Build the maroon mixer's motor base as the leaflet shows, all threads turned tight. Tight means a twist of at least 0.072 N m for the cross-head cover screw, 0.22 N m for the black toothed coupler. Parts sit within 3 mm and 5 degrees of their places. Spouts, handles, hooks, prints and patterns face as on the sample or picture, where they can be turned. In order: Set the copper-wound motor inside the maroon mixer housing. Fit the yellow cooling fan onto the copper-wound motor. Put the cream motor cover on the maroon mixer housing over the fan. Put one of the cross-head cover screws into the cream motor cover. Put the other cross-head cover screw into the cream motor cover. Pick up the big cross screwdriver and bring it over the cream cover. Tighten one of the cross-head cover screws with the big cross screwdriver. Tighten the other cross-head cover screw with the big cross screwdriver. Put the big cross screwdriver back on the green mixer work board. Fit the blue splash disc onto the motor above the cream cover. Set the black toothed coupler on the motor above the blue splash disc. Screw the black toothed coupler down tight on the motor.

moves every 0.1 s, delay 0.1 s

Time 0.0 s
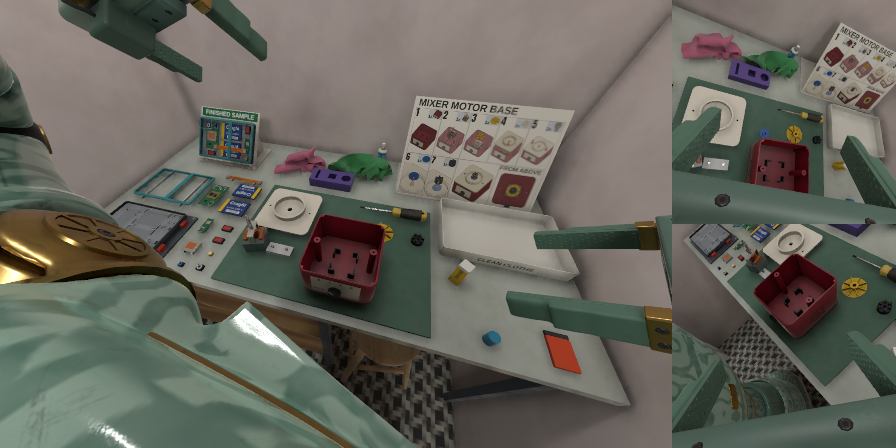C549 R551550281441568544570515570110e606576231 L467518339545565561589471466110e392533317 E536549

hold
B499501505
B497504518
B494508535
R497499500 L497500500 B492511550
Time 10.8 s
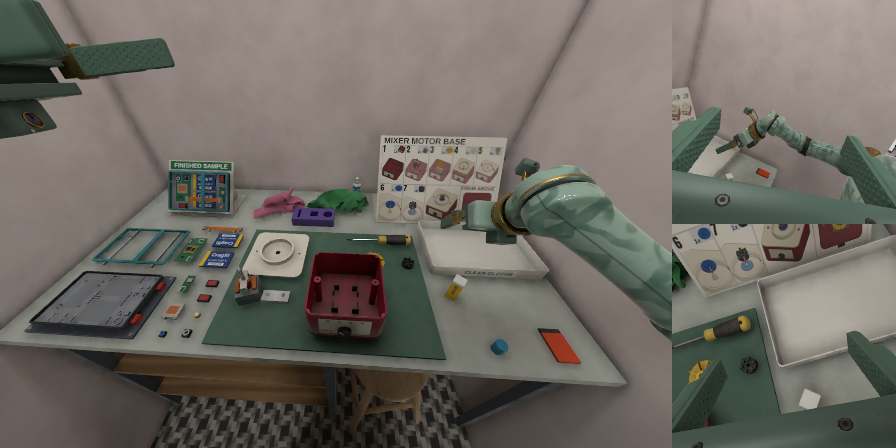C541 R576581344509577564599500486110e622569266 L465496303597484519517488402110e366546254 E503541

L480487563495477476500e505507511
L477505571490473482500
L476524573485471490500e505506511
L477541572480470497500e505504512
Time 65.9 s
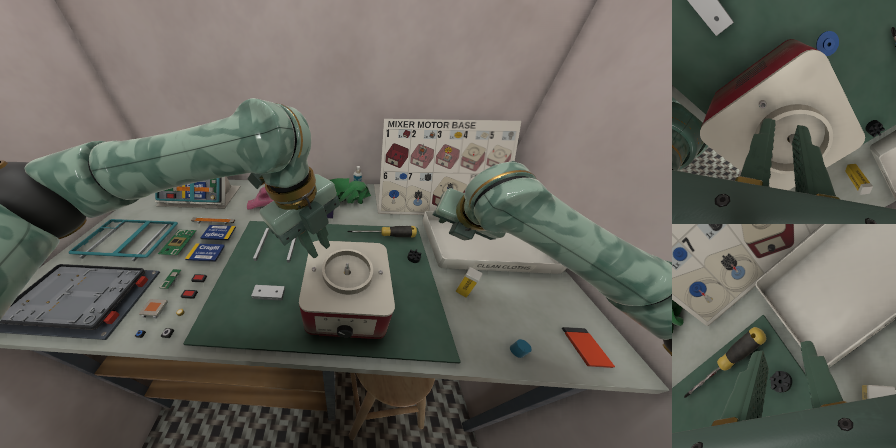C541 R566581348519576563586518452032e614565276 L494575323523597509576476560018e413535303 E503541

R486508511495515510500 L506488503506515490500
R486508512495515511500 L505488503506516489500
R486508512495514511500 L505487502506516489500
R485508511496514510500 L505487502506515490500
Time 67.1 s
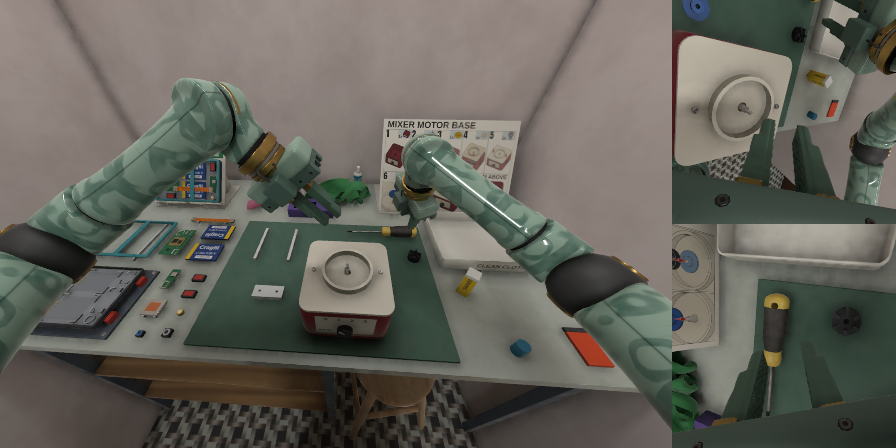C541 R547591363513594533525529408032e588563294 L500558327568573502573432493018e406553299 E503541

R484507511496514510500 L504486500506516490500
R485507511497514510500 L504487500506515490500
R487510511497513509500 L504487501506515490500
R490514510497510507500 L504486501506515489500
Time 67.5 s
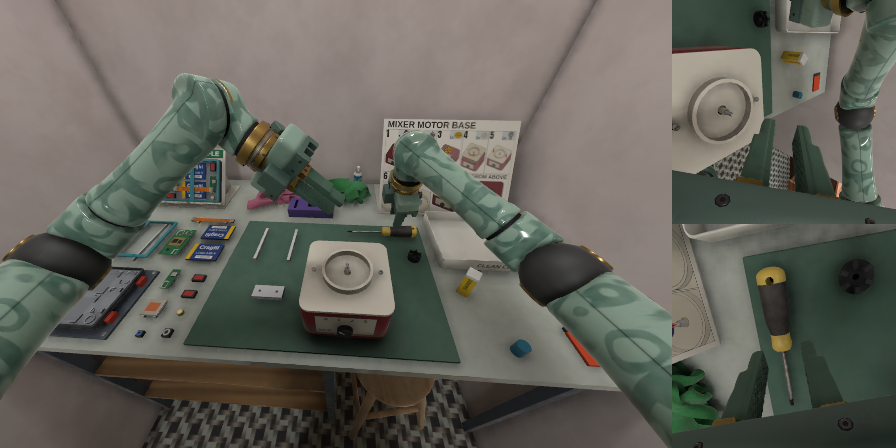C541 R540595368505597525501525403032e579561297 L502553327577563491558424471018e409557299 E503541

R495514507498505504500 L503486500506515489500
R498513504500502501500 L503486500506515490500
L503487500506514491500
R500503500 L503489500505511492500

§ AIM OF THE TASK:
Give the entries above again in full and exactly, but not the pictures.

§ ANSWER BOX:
Build the maroon mixer's motor base as the leaflet shows, all threads turned tight. Tight means a twist of at least 0.072 N m for the cross-head cover screw, 0.22 N m for the black toothed coupler. Parts sit within 3 mm and 5 degrees of their places. Spouts, handles, hooks, prints and patterns face as on the sample or picture, where they can be turned. In order: Set the copper-wound motor inside the maroon mixer housing. Fit the yellow cooling fan onto the copper-wound motor. Put the cream motor cover on the maroon mixer housing over the fan. Put one of the cross-head cover screws into the cream motor cover. Put the other cross-head cover screw into the cream motor cover. Pick up the big cross screwdriver and bring it over the cream cover. Tighten one of the cross-head cover screws with the big cross screwdriver. Tighten the other cross-head cover screw with the big cross screwdriver. Put the big cross screwdriver back on the green mixer work board. Fit the blue splash disc onto the motor above the cream cover. Set the black toothed coupler on the motor above the blue splash disc. Screw the black toothed coupler down tight on the motor.

moves every 0.1 s, delay 0.1 s

Time 0.0 s
C549 R551550281441568544570515570110e606576231 L467518339545565561589471466110e392533317 E536549

hold
B499501505
B497504518
B494508535
R497499500 L497500500 B492511550
Time 10.8 s
C541 R576581344509577564599500486110e622569266 L465496303597484519517488402110e366546254 E503541

L480487563495477476500e505507511
L477505571490473482500
L476524573485471490500e505506511
L477541572480470497500e505504512
Time 65.9 s
C541 R566581348519576563586518452032e614565276 L494575323523597509576476560018e413535303 E503541

R486508511495515510500 L506488503506515490500
R486508512495515511500 L505488503506516489500
R486508512495514511500 L505487502506516489500
R485508511496514510500 L505487502506515490500
Time 67.1 s
C541 R547591363513594533525529408032e588563294 L500558327568573502573432493018e406553299 E503541

R484507511496514510500 L504486500506516490500
R485507511497514510500 L504487500506515490500
R487510511497513509500 L504487501506515490500
R490514510497510507500 L504486501506515489500
Time 67.5 s
C541 R540595368505597525501525403032e579561297 L502553327577563491558424471018e409557299 E503541

R495514507498505504500 L503486500506515489500
R498513504500502501500 L503486500506515490500
L503487500506514491500
R500503500 L503489500505511492500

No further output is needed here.